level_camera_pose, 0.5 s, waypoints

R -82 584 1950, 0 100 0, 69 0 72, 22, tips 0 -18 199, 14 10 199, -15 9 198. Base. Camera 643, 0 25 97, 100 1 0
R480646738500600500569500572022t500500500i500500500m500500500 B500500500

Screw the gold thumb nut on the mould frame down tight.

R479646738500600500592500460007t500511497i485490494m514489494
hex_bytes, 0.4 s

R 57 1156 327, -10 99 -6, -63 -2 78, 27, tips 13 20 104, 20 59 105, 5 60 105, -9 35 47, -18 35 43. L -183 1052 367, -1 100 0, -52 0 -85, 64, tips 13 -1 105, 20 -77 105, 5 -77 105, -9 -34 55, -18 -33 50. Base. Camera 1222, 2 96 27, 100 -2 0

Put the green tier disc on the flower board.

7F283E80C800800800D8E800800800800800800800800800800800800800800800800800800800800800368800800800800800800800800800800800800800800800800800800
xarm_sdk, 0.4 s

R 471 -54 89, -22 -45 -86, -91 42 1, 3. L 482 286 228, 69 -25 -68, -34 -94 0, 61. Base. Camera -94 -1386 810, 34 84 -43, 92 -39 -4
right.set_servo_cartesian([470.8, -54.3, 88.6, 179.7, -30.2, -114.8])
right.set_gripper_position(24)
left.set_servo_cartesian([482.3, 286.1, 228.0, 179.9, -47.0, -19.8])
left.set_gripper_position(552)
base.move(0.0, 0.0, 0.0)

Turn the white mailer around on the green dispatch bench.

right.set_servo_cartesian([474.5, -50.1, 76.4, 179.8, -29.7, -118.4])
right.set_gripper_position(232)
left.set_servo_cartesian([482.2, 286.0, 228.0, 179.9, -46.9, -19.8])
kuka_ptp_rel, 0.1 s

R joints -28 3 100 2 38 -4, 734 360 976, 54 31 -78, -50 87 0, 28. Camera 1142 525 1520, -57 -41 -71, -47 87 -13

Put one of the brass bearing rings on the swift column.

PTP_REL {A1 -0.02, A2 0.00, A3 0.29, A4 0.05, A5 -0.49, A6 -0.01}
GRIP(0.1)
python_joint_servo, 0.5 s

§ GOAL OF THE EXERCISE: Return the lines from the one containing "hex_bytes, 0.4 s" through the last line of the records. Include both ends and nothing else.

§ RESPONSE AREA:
hex_bytes, 0.4 s

R 57 1156 327, -10 99 -6, -63 -2 78, 27, tips 13 20 104, 20 59 105, 5 60 105, -9 35 47, -18 35 43. L -183 1052 367, -1 100 0, -52 0 -85, 64, tips 13 -1 105, 20 -77 105, 5 -77 105, -9 -34 55, -18 -33 50. Base. Camera 1222, 2 96 27, 100 -2 0

Put the green tier disc on the flower board.

7F283E80C800800800D8E800800800800800800800800800800800800800800800800800800800800800368800800800800800800800800800800800800800800800800800800
xarm_sdk, 0.4 s

R 471 -54 89, -22 -45 -86, -91 42 1, 3. L 482 286 228, 69 -25 -68, -34 -94 0, 61. Base. Camera -94 -1386 810, 34 84 -43, 92 -39 -4
right.set_servo_cartesian([470.8, -54.3, 88.6, 179.7, -30.2, -114.8])
right.set_gripper_position(24)
left.set_servo_cartesian([482.3, 286.1, 228.0, 179.9, -47.0, -19.8])
left.set_gripper_position(552)
base.move(0.0, 0.0, 0.0)

Turn the white mailer around on the green dispatch bench.

right.set_servo_cartesian([474.5, -50.1, 76.4, 179.8, -29.7, -118.4])
right.set_gripper_position(232)
left.set_servo_cartesian([482.2, 286.0, 228.0, 179.9, -46.9, -19.8])
kuka_ptp_rel, 0.1 s

R joints -28 3 100 2 38 -4, 734 360 976, 54 31 -78, -50 87 0, 28. Camera 1142 525 1520, -57 -41 -71, -47 87 -13

Put one of the brass bearing rings on the swift column.

PTP_REL {A1 -0.02, A2 0.00, A3 0.29, A4 0.05, A5 -0.49, A6 -0.01}
GRIP(0.1)
python_joint_servo, 0.5 s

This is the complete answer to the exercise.